Yes, I have had this happen in the past. Probably the only scalable way to get high-quality data about closures is to infer it from traffic data. But as long as OSM doesn’t have a “standard” solution for that (AFAIK), I think we should still consider mapping closures based on available information (notices and surveys) if the benefits exceed the costs.
- Of course, one cost is the contributor’s labor; they can judge that themselves.
- In principle, the churn in the OSM database has some cost: it increases the amount of data that downstream systems have to process and the chance of other mappers getting edit conflicts, and it clutters the element histories viewed by mappers. I think this cost is probably small.

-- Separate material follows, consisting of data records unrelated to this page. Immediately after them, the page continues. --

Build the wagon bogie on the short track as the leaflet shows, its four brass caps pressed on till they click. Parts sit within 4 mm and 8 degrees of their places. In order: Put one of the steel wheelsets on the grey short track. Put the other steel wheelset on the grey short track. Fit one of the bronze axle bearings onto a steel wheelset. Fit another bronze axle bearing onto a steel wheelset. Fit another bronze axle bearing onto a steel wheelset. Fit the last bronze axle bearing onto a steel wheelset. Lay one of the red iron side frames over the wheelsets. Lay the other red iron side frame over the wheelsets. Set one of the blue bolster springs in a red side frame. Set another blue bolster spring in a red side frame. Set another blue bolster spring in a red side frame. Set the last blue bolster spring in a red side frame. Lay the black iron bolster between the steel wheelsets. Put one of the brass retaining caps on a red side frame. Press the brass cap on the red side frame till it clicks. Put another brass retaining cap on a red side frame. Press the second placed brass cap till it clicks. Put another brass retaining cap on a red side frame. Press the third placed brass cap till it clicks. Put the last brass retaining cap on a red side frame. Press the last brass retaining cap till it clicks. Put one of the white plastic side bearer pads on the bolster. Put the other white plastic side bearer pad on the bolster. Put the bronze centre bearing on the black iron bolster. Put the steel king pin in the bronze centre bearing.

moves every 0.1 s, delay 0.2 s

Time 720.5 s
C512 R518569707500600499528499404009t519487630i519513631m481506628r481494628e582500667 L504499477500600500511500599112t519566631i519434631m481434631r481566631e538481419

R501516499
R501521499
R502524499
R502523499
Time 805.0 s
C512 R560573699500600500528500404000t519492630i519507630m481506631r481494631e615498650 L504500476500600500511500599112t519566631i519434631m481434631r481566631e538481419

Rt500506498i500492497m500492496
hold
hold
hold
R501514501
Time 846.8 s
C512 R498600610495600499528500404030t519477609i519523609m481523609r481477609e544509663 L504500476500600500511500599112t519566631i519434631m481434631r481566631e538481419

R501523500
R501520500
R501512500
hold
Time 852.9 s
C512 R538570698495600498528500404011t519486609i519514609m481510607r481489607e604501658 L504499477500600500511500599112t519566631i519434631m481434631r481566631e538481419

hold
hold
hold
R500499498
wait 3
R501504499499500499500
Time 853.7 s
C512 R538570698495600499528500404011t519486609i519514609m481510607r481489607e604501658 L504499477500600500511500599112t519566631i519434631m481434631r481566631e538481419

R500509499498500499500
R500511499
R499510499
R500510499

The most interesting cost/benefit analysis is for data consumers that would route over the road in question. If a road is mapped as open when it’s closed, then users will encounter the closure and take a detour; the detour may or may not be much longer than the alternate route they would have taken if they knew about the closure, but the travel time will be longer than predicted. If a road is mapped as closed when it’s open, then users will take an alternate route; the alternate route may or not be much longer than the original route they would have taken if they knew the road was open, but in any case, the accuracy of the travel time is unaffected. To summarize:
| Actual road state |
Route taken if road is mapped as open |
Route taken if road is mapped as closed |
| Open |
Original |
Alternate (“false positive”) |
| Closed |
Detour (inaccurate travel time, “false negative”) |
Alternate |
Thus, the relative costs of a false positive and a false negative depend on the length of the alternate route compared to the original route and the detour:
| Length of alternate route |
Cost of false positive |
Cost of false negative |
| Similar to original |
Low |
High |
| Similar to detour |
High |
Low* |
(* Small difference in travel time compared to if the road were known to be closed. The inaccuracy in the travel time prediction is a separate harm.)
For a given closure, assuming some vague knowledge of people’s travel patterns, one could take a guess of where the average case lies between the “similar to original” and “similar to detour” extremes.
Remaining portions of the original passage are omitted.